Our working differential diagnosis included a primary or metastatic neoplasm because of Ms. A’s history of MALT lymphoma, a demyelinating or inflammatory lesion because of her history of autoimmune disease, or an infectious process because of her chronic immune suppression with steroid use and anti-tumor necrosis factor-α (TNF-α) agents.
Ms. A’s blood analysis findings included erythrocyte sedimentation rate (ESR) of 44, antinuclear antibody (ANA) titer of 1:2560 with a speckled pattern suggestive of SLE, normal complement 3 (C3) levels (116 mg/dL, normal range 90-180 mg/dL) but low complement 4 (C4) levels (14 mg/ dL, normal range 16-47 mg/dL), and a negative viral panel for hepatitis C, varicella zoster, and herpes simplex. Liver function, coagulation profile, renal function, urine and C-reactive protein (CRP) test results were unremarkable. She underwent lumbar puncture and cerebrospinal fluid (CSF) analysis, with unremarkable findings (white blood cell count 0, red blood cell count 44, glucose 73, protein 37.4).
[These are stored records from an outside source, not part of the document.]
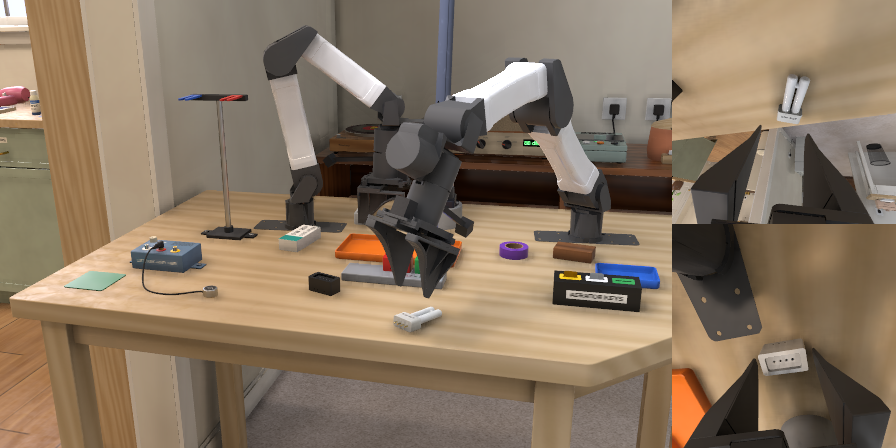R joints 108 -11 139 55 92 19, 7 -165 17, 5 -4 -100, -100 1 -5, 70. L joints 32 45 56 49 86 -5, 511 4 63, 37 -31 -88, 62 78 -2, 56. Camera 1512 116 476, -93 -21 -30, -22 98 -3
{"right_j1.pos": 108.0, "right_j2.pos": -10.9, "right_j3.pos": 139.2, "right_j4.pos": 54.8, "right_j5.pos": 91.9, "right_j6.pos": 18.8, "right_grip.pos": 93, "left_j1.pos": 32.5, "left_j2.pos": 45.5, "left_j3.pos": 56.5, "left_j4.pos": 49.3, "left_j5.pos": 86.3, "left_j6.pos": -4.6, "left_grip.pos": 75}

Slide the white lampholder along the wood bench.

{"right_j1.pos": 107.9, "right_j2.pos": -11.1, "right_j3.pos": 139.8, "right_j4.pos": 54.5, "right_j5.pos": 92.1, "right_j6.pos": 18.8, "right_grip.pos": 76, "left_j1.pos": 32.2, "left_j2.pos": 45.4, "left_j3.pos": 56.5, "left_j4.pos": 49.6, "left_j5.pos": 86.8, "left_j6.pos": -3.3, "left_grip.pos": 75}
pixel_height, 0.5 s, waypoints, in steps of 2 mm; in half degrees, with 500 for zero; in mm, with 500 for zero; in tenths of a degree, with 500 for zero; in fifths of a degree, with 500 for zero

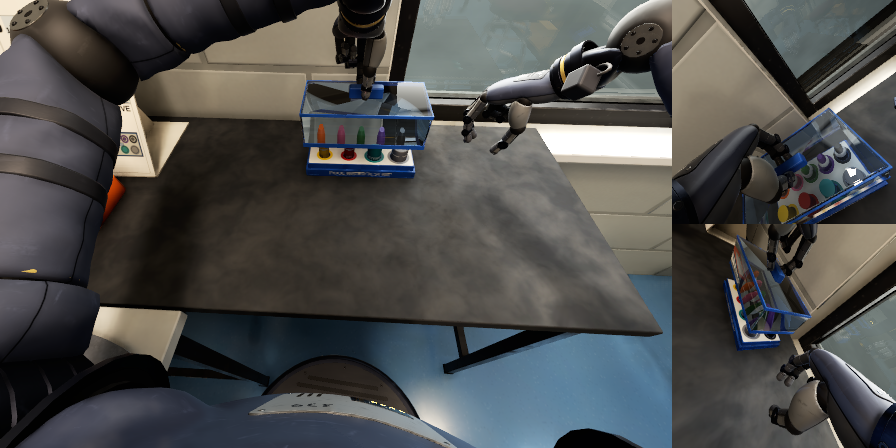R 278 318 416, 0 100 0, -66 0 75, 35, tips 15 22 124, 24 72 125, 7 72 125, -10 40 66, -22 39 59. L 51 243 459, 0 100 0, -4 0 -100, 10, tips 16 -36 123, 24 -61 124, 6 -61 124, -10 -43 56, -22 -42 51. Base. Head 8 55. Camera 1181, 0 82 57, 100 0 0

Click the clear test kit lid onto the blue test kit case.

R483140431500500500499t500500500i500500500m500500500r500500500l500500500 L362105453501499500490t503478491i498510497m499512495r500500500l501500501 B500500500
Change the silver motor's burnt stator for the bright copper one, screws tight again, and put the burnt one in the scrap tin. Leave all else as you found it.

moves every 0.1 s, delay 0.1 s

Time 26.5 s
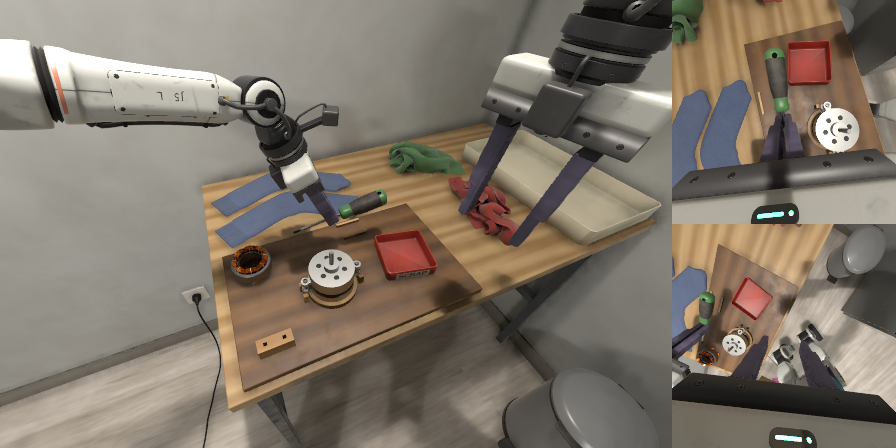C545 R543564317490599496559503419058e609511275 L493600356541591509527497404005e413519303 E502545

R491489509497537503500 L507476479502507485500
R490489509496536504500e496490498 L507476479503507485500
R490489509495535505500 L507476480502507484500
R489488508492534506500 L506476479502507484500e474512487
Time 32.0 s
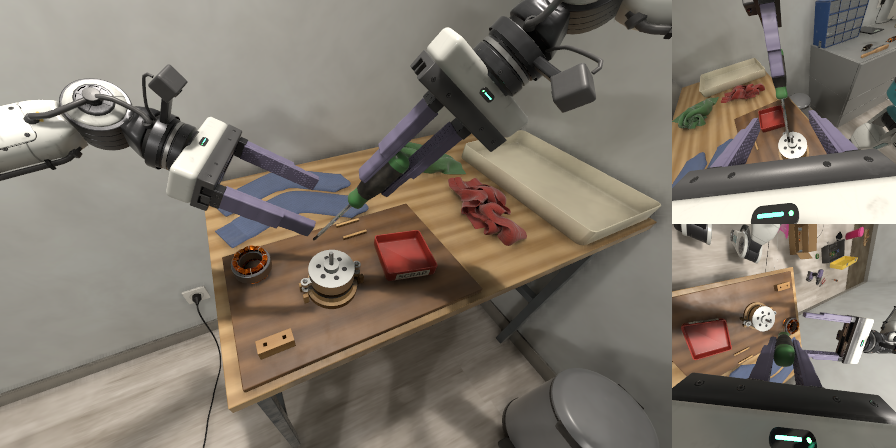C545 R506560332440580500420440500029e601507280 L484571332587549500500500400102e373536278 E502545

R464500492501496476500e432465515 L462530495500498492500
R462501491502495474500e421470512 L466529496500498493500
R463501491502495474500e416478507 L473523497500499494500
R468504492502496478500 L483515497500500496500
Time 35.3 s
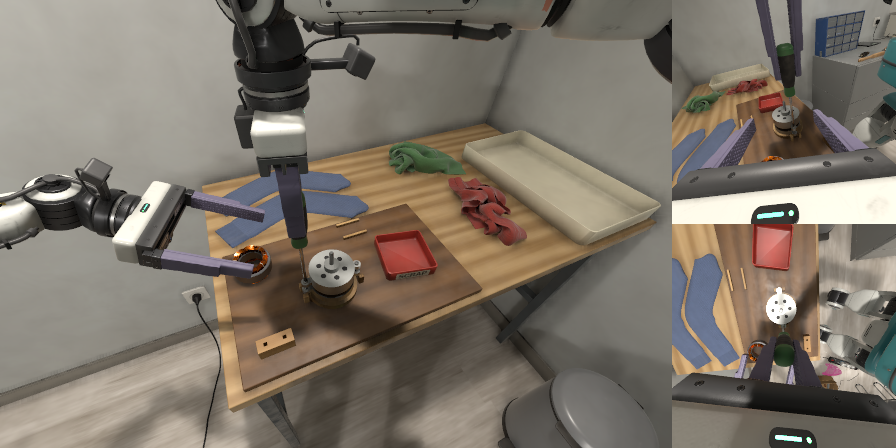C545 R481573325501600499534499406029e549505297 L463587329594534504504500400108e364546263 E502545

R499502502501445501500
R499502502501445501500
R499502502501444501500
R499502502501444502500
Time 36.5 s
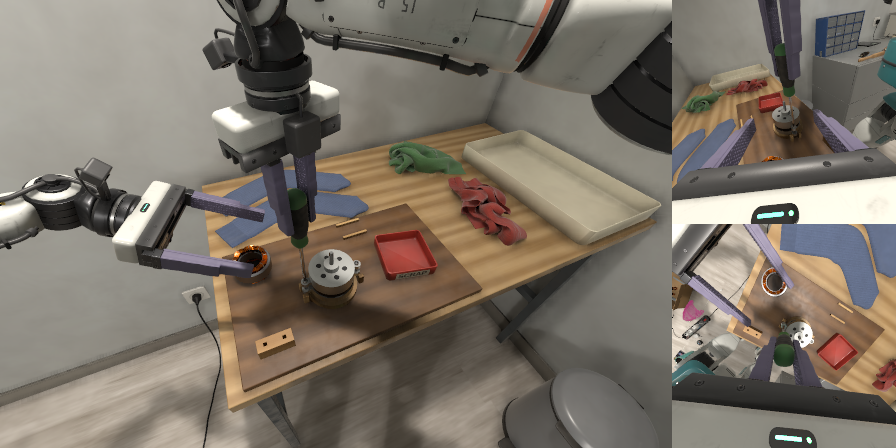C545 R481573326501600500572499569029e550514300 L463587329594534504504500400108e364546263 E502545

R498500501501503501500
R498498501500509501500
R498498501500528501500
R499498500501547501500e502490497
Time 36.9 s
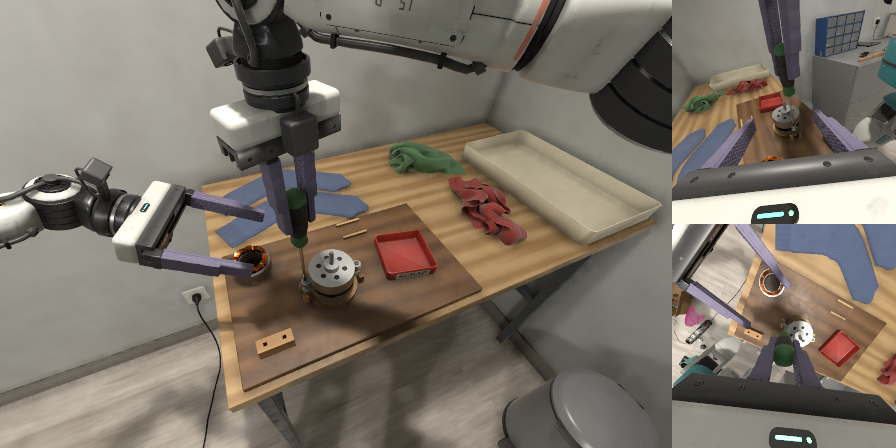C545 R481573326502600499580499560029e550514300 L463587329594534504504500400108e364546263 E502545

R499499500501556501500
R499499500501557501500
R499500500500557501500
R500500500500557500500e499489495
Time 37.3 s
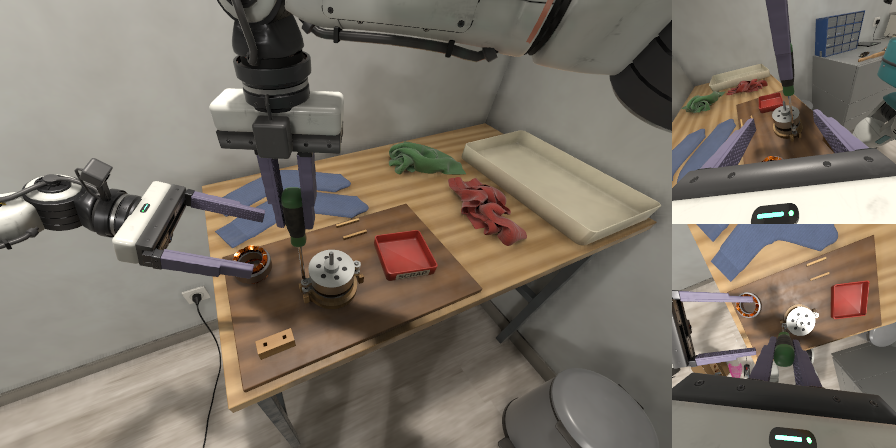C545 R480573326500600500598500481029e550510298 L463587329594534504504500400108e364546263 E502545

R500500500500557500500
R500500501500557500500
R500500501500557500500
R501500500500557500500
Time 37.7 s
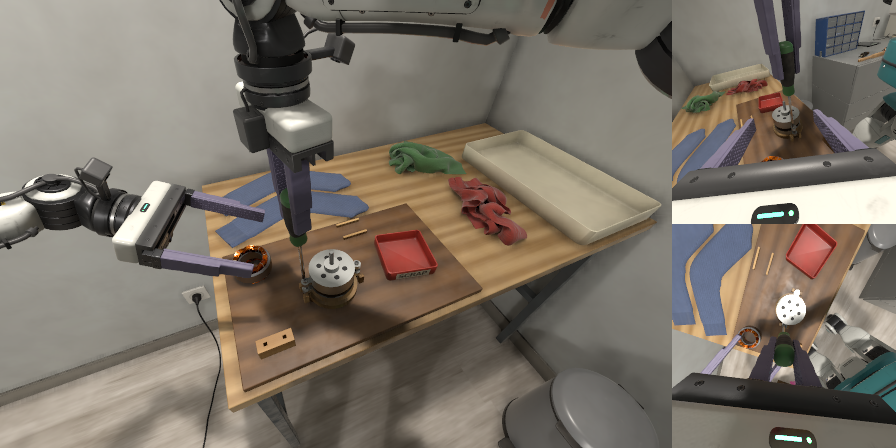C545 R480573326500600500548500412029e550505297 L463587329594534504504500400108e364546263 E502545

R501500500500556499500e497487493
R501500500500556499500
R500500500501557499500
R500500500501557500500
Ms. A had a CT of her chest, abdomen, and pelvis to rule out any primary neoplasm or infection, including tuberculosis, given that she was previously treated with antiTNF-α for rheumatoid arthritis. An ocular coherence tomography (OCT) showed no evidence of retinal nerve fiber layer thinning, ruling out optic neuritis (ON).
Treatment and Follow-Up
Ms. A was started on pulse methylprednisone treatment that continued for 3 days when her CSF antibody study results were found negative for oligoclonal bands and positive for aquaporin-4 (AQP4) antibody confirming the diagnosis of neuromyelitis optica (NMO). She was then treated with 2 doses of 1,000 mg rituximab intravenously and had significant improvement of her symptoms after the second dose. She is receiving maintenance therapy with prednisone and mycophenolate and is doing well without no flare-ups to date.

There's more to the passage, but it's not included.